Yeah, and that turned out great. You ended up dying in a mud bank. That’s what I want to say, but I can’t.

Why can’t you?  Katniss, you’re trying to keep two people alive.  Forget about sparing his feelings.  This is the murderdeath games, not finishing school.

“I don’t know what ate the cheese,” Peeta says slowly and distinctly, as if trying not to lose his temper, “but it wasn’t me. I’ve been down by the stream collecting berries. Would you care for some?”

I hate this scene.  Just look at it.  Katniss comes in yelling at him because she was scared for his life, and he treats her like she’s just a silly little female who’s losing her head over nothing.  He’s all patronizing and placating and trying to calm her down, without once realizing that she’s got a fucking valid point, you idiot.  I mean, come on, she’s the experienced hunter in this pairing, and you’re a baker.  Don’t treat her like a child throwing a hissy fit.

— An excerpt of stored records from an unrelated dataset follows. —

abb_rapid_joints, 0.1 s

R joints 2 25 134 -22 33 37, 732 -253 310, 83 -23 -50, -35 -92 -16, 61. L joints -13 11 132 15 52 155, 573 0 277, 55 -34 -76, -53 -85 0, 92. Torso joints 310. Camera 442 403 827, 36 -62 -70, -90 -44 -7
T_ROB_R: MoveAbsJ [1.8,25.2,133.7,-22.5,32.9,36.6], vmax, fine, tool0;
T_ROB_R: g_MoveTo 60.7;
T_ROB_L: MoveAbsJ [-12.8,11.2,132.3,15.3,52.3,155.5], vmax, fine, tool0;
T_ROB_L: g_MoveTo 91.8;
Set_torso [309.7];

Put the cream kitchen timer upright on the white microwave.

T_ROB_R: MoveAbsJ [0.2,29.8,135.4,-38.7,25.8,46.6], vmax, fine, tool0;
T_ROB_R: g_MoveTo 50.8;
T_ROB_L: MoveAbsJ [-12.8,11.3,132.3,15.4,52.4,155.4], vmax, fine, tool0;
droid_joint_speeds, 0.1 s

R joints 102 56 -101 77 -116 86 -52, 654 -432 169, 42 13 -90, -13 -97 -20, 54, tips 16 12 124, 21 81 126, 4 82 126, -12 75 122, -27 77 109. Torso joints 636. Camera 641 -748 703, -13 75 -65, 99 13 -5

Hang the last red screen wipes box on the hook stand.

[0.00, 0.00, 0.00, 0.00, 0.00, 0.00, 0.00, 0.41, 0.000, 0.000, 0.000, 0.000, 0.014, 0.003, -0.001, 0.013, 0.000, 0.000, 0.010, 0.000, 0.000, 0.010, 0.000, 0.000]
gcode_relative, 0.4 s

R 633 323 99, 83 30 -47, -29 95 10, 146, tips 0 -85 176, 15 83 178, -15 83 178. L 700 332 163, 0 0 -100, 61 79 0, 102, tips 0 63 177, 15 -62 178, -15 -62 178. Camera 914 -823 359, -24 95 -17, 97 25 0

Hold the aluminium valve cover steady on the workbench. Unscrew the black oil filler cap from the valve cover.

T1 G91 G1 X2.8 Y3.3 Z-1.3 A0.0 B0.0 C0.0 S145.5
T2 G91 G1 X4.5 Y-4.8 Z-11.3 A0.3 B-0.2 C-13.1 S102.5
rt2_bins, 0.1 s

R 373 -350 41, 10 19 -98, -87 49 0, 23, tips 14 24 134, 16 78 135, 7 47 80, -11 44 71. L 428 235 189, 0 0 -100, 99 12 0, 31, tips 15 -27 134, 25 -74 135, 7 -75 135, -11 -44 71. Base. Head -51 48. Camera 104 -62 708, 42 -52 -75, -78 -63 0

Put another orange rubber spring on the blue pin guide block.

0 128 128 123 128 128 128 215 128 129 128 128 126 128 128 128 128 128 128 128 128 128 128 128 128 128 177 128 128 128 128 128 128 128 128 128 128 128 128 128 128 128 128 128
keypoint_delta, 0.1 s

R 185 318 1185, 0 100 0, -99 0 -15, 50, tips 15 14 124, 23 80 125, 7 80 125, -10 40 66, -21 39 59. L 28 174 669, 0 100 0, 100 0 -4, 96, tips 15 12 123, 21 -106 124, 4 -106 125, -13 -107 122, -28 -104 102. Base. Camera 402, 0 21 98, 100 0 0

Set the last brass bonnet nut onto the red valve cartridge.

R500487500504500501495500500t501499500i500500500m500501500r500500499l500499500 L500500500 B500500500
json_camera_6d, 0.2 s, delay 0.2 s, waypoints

But the icing on the cake is this line here.  Without this line, the rest would just be uncomfortable, not rant-worthy.  But this…someone has clearly eaten the cheese.  There’s a bite out of it.  Which means someone is near enough to get at their food.  They’re in the murderdeath games.  And still Peeta acts like Katniss is just having a tantrum and he’s putting forth such a great effort to be the bigger person and take the high road by not yelling at her.  Come on, Peeta, this isn’t a “girl problem” that’s oh-so-confusing.  How about a moment of shock that there’s someone else in the woods with you?

They’re nightlock. You’ll be dead before they reach your stomach.”

Oh, really?  Tell me how an ingested poison can kill you before you actually ingest it.

Nightshade and hemlock are actually relatively mild.  It really depends on the strain you get of each.  However, even with the deadliest ones, you need more than a berry and it takes more time than a few seconds.  So I’ve no idea how a cross between the two became insta-kill berries, unless the botanist added in cyanide and just deiced cylock wasn’t a cool enough name.